What integration is there with other States’ databases, like Social Security and Income Tax? Could officials of Social Security, say, search for a cross-matching of names and addresses to check whether a recipient of serious incapacity benefit doesn’t also have a no-incapacity driving licence? Preventing benefit fraud by reasonable means is legitimate, but this kind of linkage allows covert spying on the population to a wholly unacceptable degree.
Licensees’ details include a raft of personal data, photographs, forms, and even signatures. With the existence of the database being public knowledge, and with even CdeH? being able to work out that it would yield a treasure trove of sensitive personal information for criminals, what barriers and firewalls are there to prevent data abstraction for nefarious purposes?
In which public body does political accountability for the centralised database reside? Is it the Comité des Connétables? If not, who? On whose desk sits that famous sign “The Buck Stops Here”? Who do we blame, whose head should roll, who should fall on their sword, if a catastrophic data loss or security breach was to occur? In short, just who’s in charge?
What precautions are taken to ensure that the data held about us will not either (1) be lost while being sent on an unencrypted, non-passworded CD-ROM via insecure mail: or (2) copied to a memory stick which then gets left in the pub: or (3) stored on a laptop which gets nicked from the back seat of a car while the owner hops out to pick up the paper on the way home? All three have happened in the UK during the past year.......

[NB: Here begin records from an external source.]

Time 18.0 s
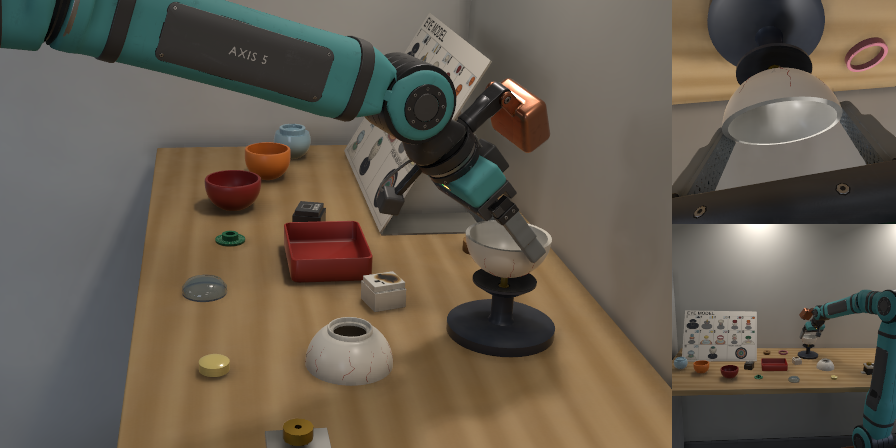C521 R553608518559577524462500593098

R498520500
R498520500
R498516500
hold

Would the States indemnify the database’s entire population from consequential loss occurring as a result of the leakage of sensitive personal data if caused by the States’ or their agents’ reckless or negligent custody? What’s the extent of third party liability cover carried by the States against this? Is it sufficient?

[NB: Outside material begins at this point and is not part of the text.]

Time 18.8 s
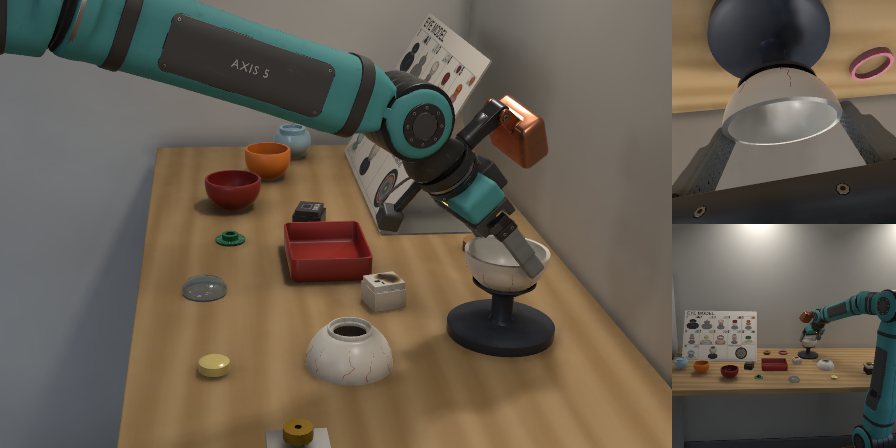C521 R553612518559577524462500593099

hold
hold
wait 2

What does the database cost to establish and maintain? Is it cost-effective? Could it be outsourced at lower cost, provided that legitimate access was not impeded and security was not compromised?
And finally - have all the operating parameters and data protection measures been reviewed and signed off by the Data Protection Commissioner?
Now for a couple of other aspects.
Doesn’t the basic concept of an Island-wide driving licences database run counter to the hoary old argument that a system of 12 individual parishes constituting 12 separate issuing authorities is somehow one of the key manifestations of individual parish identity?
And from the purely practical standpoint, if a centralised, all-Island, driving licence database exists, then why on earth does CdeH?, say, on moving house from Trinity to St John, have to go through the archaic and time-consuming rigmarole of surrendering a Trinity licence and applying – probably in person too, for photograph verification - for a new St John version (plus the £40 fee, no doubt)? The widespread assumption among CdeH?’s acquaintances is that it’s to give parish administration at least the fiction of something to do……thereby adding, of course, to the cost of public bureaucracy.
CdeH? did not anticipate the need, quite so soon after launching Clameur de Haro?, to comment at such length on the threats to the privacy and security of islanders’ personal details posed by the unremitting expansion of the database state.
CdeH? is disinclined just to trust Big Brother, much less learn to love him. So satisfactory answers and reassurances please, Big Brother. And now.